I think you might be interpreting their last point differently than me. I took it to mean that the "Mars or bust" is an inspiring, but impractical, narrative.

philistine · on April 21, 2023

I don't know what you're talking about. The Space Shuttle blew up twice, killed too many people out of sheer incompetence. And it flew again both times. Both times because NASA needed the vehicle to deliver on its promises. The Space Shuttle should never have flown after Columbia was lost. But it did, because NASA decided to live with the risks.

politician · on April 20, 2023

My expectation is that as soon as someone gets something going beyond Earth orbit and beyond the need to obtain launch licenses from the FAA, the zero-tolerance safety culture will be reduced. The Martians will build nuclear power plants.

shinryuu · on April 20, 2023

I think it's a matter of failing in a safe environment. Clearly that's what space x is doing. They fail spectularly, but they do so within the confines of a safe environment.

For the real launch they've already mapped out the failure modes and are able to prevent them when it really matters.

bumby · on April 20, 2023

I've worked in aerospace. The organizations (both public and private) would all claim to fail "within the confines of a safe environment".
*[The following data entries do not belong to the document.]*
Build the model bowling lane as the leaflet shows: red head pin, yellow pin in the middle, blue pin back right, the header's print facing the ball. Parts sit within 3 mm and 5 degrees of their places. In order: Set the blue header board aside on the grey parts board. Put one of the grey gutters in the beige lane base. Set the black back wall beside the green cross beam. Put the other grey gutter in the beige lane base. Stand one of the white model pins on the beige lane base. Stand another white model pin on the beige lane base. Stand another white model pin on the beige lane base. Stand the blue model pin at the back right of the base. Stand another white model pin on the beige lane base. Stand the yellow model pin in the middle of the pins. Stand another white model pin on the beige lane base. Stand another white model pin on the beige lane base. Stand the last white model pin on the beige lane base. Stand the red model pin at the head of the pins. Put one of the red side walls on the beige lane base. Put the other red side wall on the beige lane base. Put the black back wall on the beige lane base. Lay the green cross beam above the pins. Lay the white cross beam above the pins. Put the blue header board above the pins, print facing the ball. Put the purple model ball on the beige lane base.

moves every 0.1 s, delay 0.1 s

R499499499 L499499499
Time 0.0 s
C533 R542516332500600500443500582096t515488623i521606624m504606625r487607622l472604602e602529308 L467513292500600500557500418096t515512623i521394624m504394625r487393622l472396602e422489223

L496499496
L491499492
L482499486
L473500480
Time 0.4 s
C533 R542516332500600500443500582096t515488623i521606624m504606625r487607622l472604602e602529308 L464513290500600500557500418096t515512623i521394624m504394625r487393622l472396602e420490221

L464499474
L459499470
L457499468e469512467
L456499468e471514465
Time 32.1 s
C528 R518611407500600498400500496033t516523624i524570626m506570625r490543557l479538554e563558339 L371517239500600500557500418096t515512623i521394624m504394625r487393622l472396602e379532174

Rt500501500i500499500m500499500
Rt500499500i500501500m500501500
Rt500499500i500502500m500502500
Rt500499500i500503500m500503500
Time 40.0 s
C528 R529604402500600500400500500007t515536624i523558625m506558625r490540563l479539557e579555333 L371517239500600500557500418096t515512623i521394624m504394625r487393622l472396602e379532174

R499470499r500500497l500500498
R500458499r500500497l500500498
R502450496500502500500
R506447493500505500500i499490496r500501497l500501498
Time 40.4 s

One small BS detector is when there's some unplanned/unmitigated test outcome that gets characterized as a "test anomaly" rather than being transparent about the details.

>they've already mapped out the failure modes and are able to prevent them when it really matters

This remains to be seen. The shuttle also had all their failure modes mapped out. As did CST-100. Yet massive failures still occurred.

cdash · on April 20, 2023

It doesn't remain to be seen. SpaceX has done this already with the Falcon rocket.

bumby · on April 20, 2023

That...doesn't follow because F9 and Starship are different systems.

Mercury and Gemini both had good track records. Apollo and Shuttle, not so much.

Put differently, how much would you be willing to bet that their FMEA has caught literally every failure mode possible?

jjk166 · on April 20, 2023

Well in the case of the Shuttle both accidents that killed people were due to previously identified failure modes. At the end of the day, risk will always be a number greater than 0%. At some point someone is going to have to make a judgement call that the risk is low enough to proceed, and sometimes that call is going to be wrong.

bumby · on April 21, 2023

The failure modes may have been known but the effects were not. A FMEA needs both to work.

Regarding the foam, they had a difficult time even recreating it after the fact. It was apparently only on a lark that they decided to turn the gun up to 11 and, viola, now the foam had the physical properties capable of damaging the tile catastrophically. So, yes, they knew the mechanism of foam shedding but did not realize the effect properly.

With the o-rings, they similarly just didn’t have the test data for this conditions. They incorrectly extrapolated on the test data they did have.